The patrol cars wheeled on, as implacable as the motion of the stars. Clifford laughed but felt near tears.
It was almost time to go home. He had proved he could do this; all that remained was to prove he could get back safely. He was excited, but the cold air began to seem colder and he thought about his room, his bed, with a first pang of longing.
He picked up his bike. Down the brick path to Cleveland Avenue and west toward home. That should be easy enough.
But something caught his eye.
The hilly part of Powell Creek Park overlooked the business district. Clifford enjoyed an unobstructed view down to the intersection of Oak and Beacon.

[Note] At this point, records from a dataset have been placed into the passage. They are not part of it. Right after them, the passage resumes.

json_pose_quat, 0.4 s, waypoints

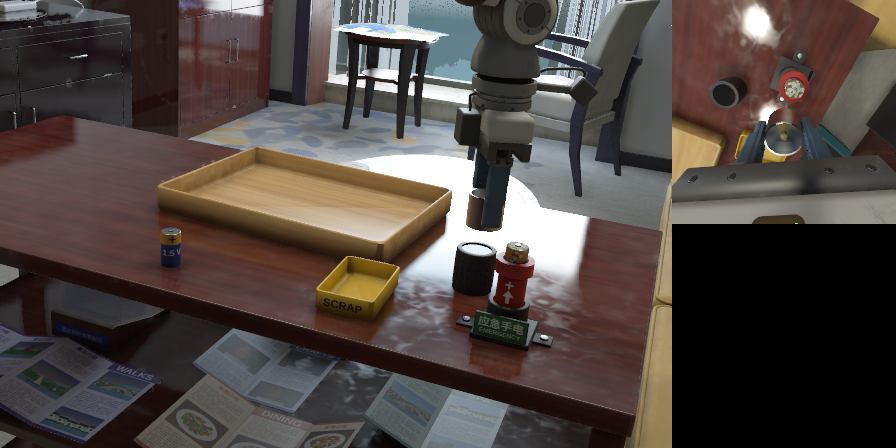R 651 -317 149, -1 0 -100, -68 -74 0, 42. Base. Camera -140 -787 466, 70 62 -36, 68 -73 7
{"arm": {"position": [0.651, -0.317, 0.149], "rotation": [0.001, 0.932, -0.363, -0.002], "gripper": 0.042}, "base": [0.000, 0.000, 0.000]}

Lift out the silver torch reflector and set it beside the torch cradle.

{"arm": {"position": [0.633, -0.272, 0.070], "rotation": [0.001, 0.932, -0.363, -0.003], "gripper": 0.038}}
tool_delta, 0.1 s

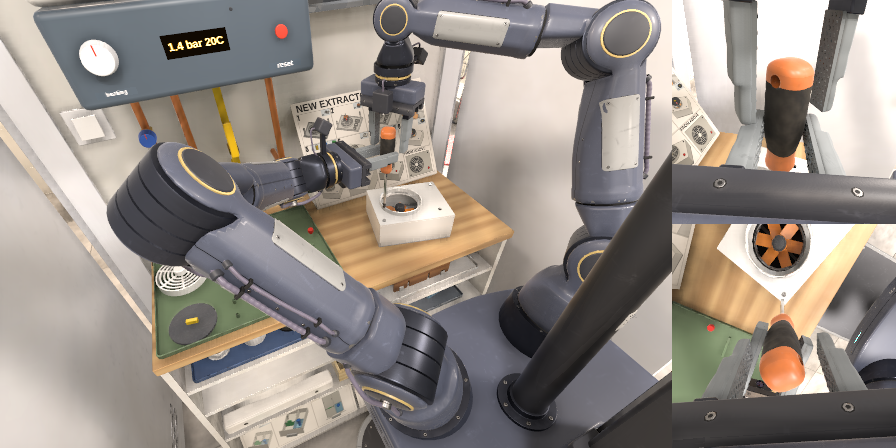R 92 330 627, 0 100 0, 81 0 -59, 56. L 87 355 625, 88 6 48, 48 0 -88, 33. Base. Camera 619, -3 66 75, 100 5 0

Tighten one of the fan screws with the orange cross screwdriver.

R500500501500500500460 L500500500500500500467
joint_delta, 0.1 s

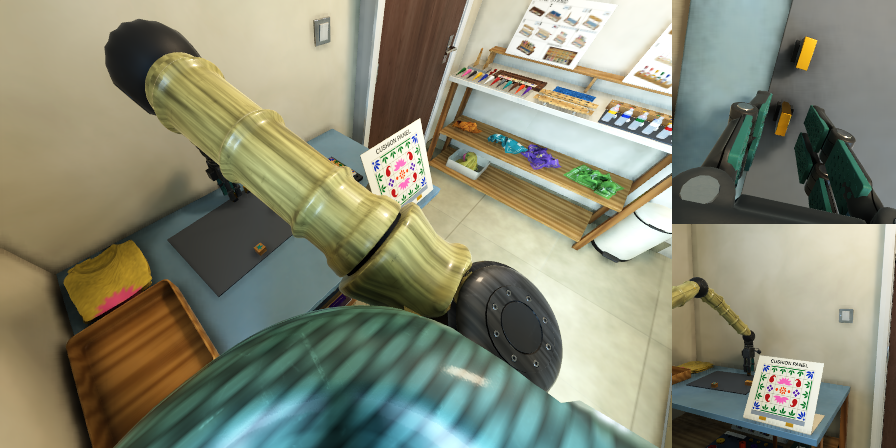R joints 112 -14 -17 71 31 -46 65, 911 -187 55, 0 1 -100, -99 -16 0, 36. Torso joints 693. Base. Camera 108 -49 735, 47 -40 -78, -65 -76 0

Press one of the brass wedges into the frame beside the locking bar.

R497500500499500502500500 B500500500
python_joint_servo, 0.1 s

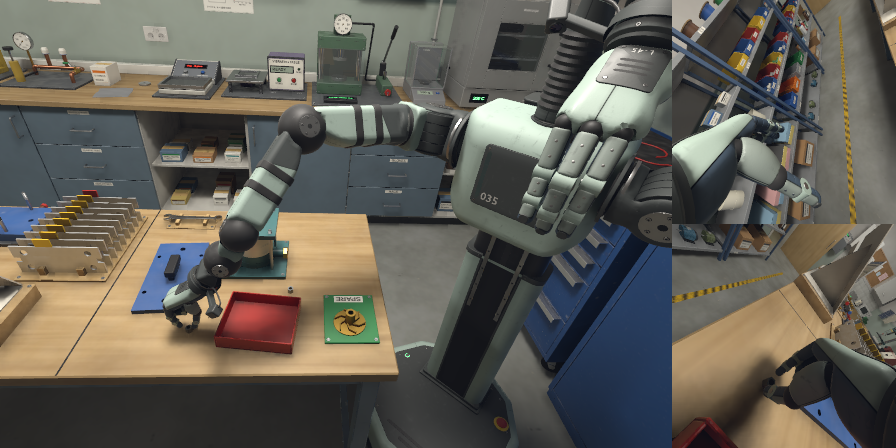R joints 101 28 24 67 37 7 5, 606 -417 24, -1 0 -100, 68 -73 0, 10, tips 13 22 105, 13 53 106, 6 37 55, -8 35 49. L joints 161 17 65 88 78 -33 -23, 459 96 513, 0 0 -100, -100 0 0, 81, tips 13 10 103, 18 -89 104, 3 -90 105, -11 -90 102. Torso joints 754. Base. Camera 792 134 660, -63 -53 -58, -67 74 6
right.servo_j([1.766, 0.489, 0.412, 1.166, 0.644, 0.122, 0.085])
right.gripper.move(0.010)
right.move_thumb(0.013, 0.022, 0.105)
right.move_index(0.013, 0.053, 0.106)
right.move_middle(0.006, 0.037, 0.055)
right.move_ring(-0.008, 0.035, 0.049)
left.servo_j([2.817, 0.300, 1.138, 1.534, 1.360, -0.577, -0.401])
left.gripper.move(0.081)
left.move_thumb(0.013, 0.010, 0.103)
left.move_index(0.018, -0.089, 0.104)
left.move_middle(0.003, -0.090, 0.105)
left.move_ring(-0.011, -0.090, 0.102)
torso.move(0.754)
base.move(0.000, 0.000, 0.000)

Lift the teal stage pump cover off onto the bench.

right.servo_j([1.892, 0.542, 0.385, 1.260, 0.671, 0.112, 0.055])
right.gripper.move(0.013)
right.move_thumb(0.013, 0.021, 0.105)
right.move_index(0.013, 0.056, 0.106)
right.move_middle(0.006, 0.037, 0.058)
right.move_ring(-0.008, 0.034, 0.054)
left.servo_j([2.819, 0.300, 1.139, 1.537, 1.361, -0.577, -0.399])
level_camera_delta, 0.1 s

He saw the twin red taillights of a patrol car as it reached the corner—on schedule.
But the car turned west on Oak… and shouldn’t it have gone east?
And now the car slowed, and that was strange, too. Its spotlight probed an alleyway behind Beacon Street. Clifford crouched on the grass, watching. He felt suddenly vulnerable, too obvious. He wished he had his scanner; maybe he could listen in.
The spotlight winked out and the patrol car moved on along Oak and turned a corner. It disappeared from Clifford’s view behind the stores on Knight, but he was able to track the glow of its headlights. Down Knight to Promontory, farther from the park. Then east again. Then, mysteriously, back onto Beacon.